The morning sounds in the Iranian countryside
You always wake up to noise when touring Iran’s countryside – sometimes even before dawn. But the noises are never unpleasant.
Azan ever present in Iran’s cities and villages
There’s the azan (adhan in Arabic) call to the first prayer of the day just before dawn – which I personally find to be beautiful. It’s the urgency in the voice of the moazen declaring “I give witness” to the greatness of God. That never gets old for me.
The Animal noises in the Iranian village
Then there’s the rooster, of course, the biggest ego in town next to the Iranian males’.
And there’s the ding-a-ling of the copper bells hanging from the necks of the goats leading the sheep to pastures beyond.
We had the complete symphony this morning waking up in the village of Lāsem (LAW-sem), a couple of hours northeast of Tehran. Then fell asleep again on the floor of the village “suite” we found by chance.
Touring Iran’s countryside: Waking up
I remember this morning so well because it was my first morning on our latest escape from Tehran. Everything, the air, the colors, the light pouring in is crisp and fresh because of the horrid pollution we left behind a day earlier.
It was not an entirely pleasant night. The toilet stank – which is normal when strong winds blow the odor back up the squat toilet. And the blankets and bedrolls were so dirty that we finally braved the early November cold to the car and brought in our own sleeping bags.
But the cold crisp air and brilliant sun awaiting us the next morning made up for all the unpleasantness.
Touring Iran’s countryside: The village of Lāsem- a day trip from Tehran
This is what I saw the moment I stepped out in the morning in the village of Lasem.

And this is what I saw across the street when I stepped out into the road:

And then down the road, beholding downtown Lāsem, the population more goats and sheep than people.

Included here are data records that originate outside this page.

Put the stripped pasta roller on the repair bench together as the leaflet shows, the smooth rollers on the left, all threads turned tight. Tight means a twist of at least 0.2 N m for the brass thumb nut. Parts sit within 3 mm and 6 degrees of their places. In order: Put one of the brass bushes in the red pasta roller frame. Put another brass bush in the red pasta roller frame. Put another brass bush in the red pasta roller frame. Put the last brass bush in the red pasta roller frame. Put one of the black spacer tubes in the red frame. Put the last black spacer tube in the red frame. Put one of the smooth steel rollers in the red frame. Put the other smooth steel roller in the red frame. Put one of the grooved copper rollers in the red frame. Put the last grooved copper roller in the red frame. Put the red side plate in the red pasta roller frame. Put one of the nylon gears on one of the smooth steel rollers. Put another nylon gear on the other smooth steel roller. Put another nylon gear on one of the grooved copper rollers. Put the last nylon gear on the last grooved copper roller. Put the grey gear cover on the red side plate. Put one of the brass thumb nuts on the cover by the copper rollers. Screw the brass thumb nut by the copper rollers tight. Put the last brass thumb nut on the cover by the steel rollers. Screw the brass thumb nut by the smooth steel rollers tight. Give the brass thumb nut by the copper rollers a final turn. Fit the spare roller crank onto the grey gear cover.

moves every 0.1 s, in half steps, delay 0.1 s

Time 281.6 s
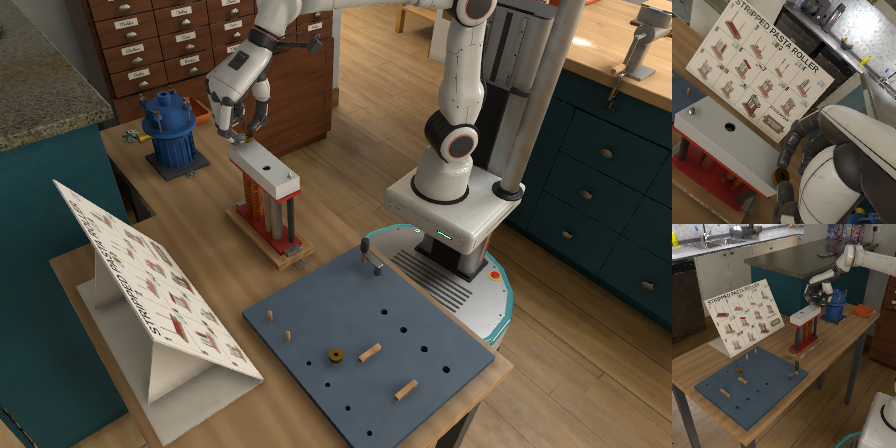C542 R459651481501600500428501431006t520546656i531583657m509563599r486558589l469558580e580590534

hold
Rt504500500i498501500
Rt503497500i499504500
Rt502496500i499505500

Touring Iran’s countryside: The unpredictability of the lodging
There was a small matter to settle before we left. Dear wife, Saeideh could not leave without expressing her dismay about the dirty linens.
“It would stay in my throat if I say nothing,” she said.
The problem with tourist lodging in Iran
A problem that tourists in Iran face constantly: lack of standards in overnight lodging. Whether you’re staying at hotels claiming five stars or at an ecolodge or just renting a room in someone’s home, it is difficult to avoid surprises. On this trip were are in for all kinds of pleasant and unpleasant surprises.
The art of avoiding insulting an Iranian
So she faces the elderly proprietors from the city of Amol and first, of course, per the classic Iranian custom she asks forgiveness in advance, that no form of insult is intended by what I’m about to say, and that we are eternally grateful for your generous hospitality and that we only want to help improve your business and make things better for your future guests …
and then and only then she delivers the but …
“But in our home, like most Iranians, we try to put out the best for our guests …,” she says explaining the dirty linens.
The wife, looking down from the second-floor balcony, didn’t take it well.
But her husband – a retired builder – cut off his wife’s attempt at protest. “Be quiet and listen,” he told her.
He apologized and thanked Saeideh for her feedback. The wife stayed quiet, fuming.

We got into the tank. The engine was warm by now.
We were in for plenty of eye candy on this glorious sunny day.
This is what I saw outside of the village:

I was getting high on the crisp air and the sight of the snowcapped mountains flanking the vast incredible landscape around us.
Touring rural Iran: The thrill of facing Mt. Damāvand
Little did we know we were about to meet “the bride” of all mountains. The first sight of Mt. Damāvand was so unexpected and thrilling, I suddenly slammed on the brakes.